Sebelumnya, di Kecamatan Batang Kawa, banjir melanda di Desa Kinipan, Desa Kina dan Desa Bayat. Di ketiga desa itu air mulai surut, tetapi arus aliran sungai tampak deras.
Kepala Pelaksana Badan Penanggulangan Bencana Daerah (BPBD) Lamandau Edison Dewel menjelaskan, selain 200 keluarga yang terdampak banjir, terdapat pula laporan kehilangan tiga rumah roboh diterjang banjir dan laporan tiga ternak sapi yang hanyut terbawa arus sungai.
”Semua fasilitas umum dan sarana prasarana di delapan desa itu terendam banjir, sembilan jalan ke desa-desa juga masih terendam sehingga tak bisa dilewati,” kata Edison.
Hutan menyusut
Pelaksana Tugas Kepala Dinas Lingkungan Hidup Provinsi Kalteng Esau A Tambang mengungkapkan, banjir di Lamandau perlu dilihat sebagai dampak dari kurangnya daya dukung dan daya tampung dari hutan yang hilang.

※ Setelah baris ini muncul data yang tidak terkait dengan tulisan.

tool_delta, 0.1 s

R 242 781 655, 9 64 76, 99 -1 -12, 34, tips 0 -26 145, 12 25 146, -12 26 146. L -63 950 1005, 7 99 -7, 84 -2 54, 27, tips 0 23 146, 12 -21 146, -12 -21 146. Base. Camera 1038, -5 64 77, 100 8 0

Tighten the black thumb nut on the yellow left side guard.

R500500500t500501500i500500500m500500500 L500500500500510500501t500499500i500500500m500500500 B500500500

”Daya dukung dan daya tampung aliran sungai di Lamandau itu sudah terlewatkan dan sudah rusak. Ini banjirnya mendadak dan tidak bisa diprediksi. Pasti sudah terlewatkan, makanya sekarang itu yang harus dipikirkan adalah pemulihannya,” kata Esau.
Salah satu contohnya adalah Desa Kinipan yang dilalui Sungai Lamandau. Hutan di wilayah desa ini luasnya mencapai lebih kurang 16.000 hektar atau dua kali luas Provinsi DKI Jakarta. Namun, kini setidaknya terdapat 4.000 hektar lahan yang diubah menjadi perkebunan sawit.
Kepala Desa Kinipan Wilem Hengki mengungkapkan, sejak ada pembukaan hutan, banjir melanda desanya. Sejak ia belum lahir hingga sebelum tahun 2019 tak pernah ia dengar cerita banjir sebelumnya. ”Pemerintah datang saja dan saksikan sendiri, bencana ini terjadi karena apa,” ujarnya.
Pemerintah datang saja dan saksikan sendiri, bencana ini terjadi karena apa. (Wilem Hengki)
Rencana aksi
Pemerintah Provinsi Kalteng pun membuat rencana aksi untuk antisipasi banjir tahun 2021. Kepala Subbidang Kedaruratan Badan Penanggulangan Bencana dan Pemadam Kebakaran (BPBPK) Kalteng Alpius Patanan menjelaskan, beberapa rencana aksi yang dibuat mulai dari koordinasi dengan pemerintah kabupaten, BMKG, instansi kesehatan, hingga tingkat RT/RW.
”Mengaktifkan pos jaga, pos siaga banjir, meningkatkan peran pusat data dan operasi, hingga koordinasi untuk menetapkan status keadaan darurat,” kata Alpius.
Alpius mengungkapkan, pihaknya juga menyiapkan logistik kebutuhan untuk korban banjir atau pengungsi sebagai tindakan operasi penanganan banjir di wilayah Kalteng.
Lepas dari langkah-langkah itu, pemerintah perlu mencari akar persoalan dan memperbaikinya secepatnya. Selama akar masalah masih ada, persoalan banjir takkan selesai.